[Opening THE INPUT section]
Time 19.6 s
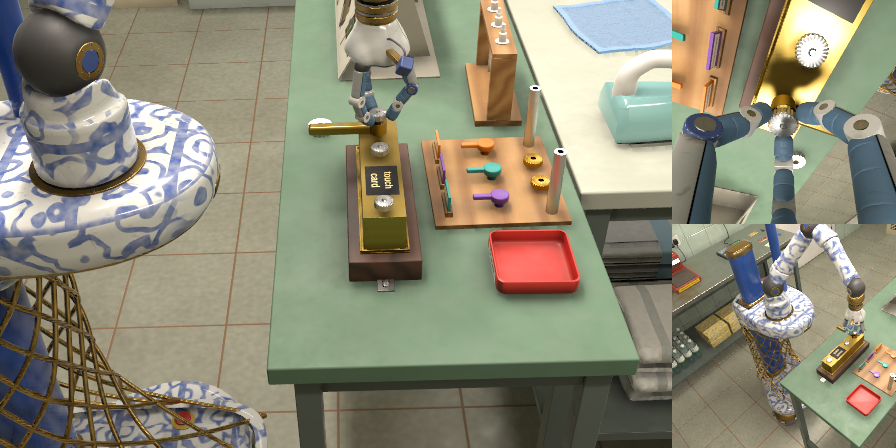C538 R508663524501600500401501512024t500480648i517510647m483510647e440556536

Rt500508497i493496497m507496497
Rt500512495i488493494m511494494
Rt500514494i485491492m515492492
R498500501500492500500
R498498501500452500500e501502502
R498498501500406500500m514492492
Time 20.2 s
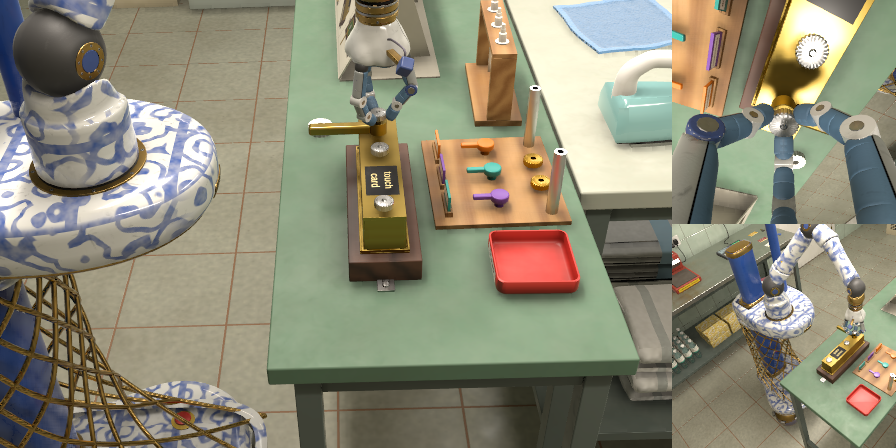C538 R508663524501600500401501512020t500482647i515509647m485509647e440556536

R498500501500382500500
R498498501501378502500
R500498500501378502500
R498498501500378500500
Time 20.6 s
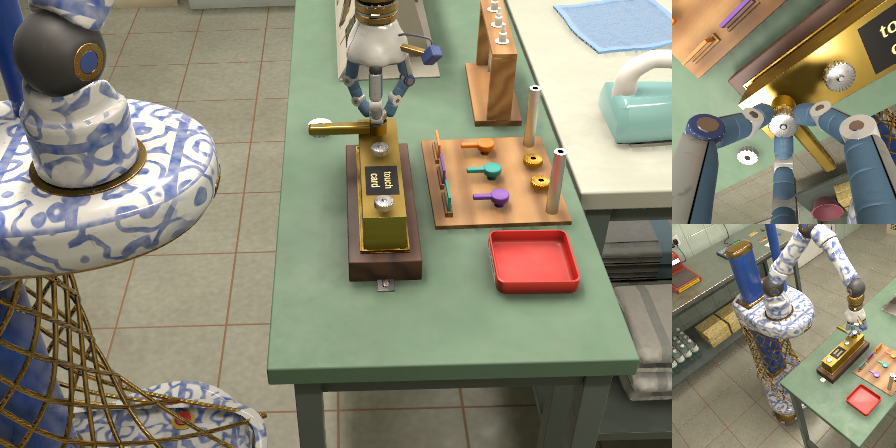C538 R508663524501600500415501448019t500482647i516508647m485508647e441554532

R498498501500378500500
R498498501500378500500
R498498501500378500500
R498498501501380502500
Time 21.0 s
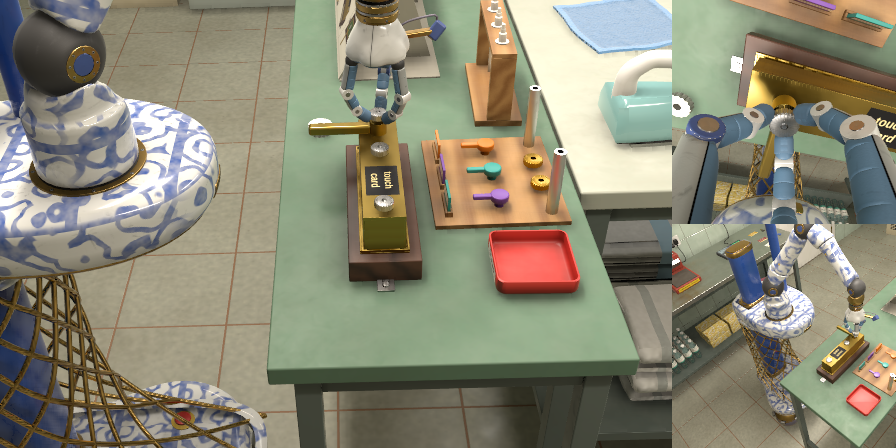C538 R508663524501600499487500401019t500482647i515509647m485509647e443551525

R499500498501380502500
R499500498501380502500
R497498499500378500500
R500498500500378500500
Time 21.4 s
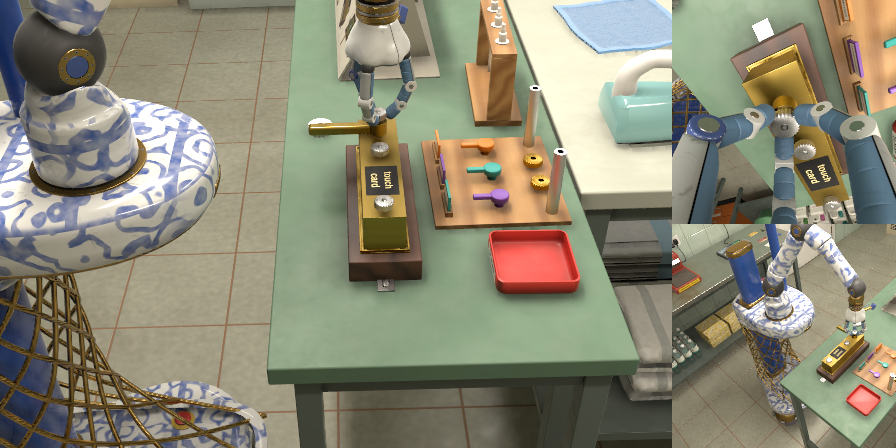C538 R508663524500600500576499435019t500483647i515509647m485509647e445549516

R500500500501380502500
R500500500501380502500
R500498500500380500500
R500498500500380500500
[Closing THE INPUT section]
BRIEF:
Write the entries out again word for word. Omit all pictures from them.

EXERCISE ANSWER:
Time 19.6 s
C538 R508663524501600500401501512024t500480648i517510647m483510647e440556536

Rt500508497i493496497m507496497
Rt500512495i488493494m511494494
Rt500514494i485491492m515492492
R498500501500492500500
R498498501500452500500e501502502
R498498501500406500500m514492492
Time 20.2 s
C538 R508663524501600500401501512020t500482647i515509647m485509647e440556536

R498500501500382500500
R498498501501378502500
R500498500501378502500
R498498501500378500500
Time 20.6 s
C538 R508663524501600500415501448019t500482647i516508647m485508647e441554532

R498498501500378500500
R498498501500378500500
R498498501500378500500
R498498501501380502500
Time 21.0 s
C538 R508663524501600499487500401019t500482647i515509647m485509647e443551525

R499500498501380502500
R499500498501380502500
R497498499500378500500
R500498500500378500500
Time 21.4 s
C538 R508663524500600500576499435019t500483647i515509647m485509647e445549516

R500500500501380502500
R500500500501380502500
R500498500500380500500
R500498500500380500500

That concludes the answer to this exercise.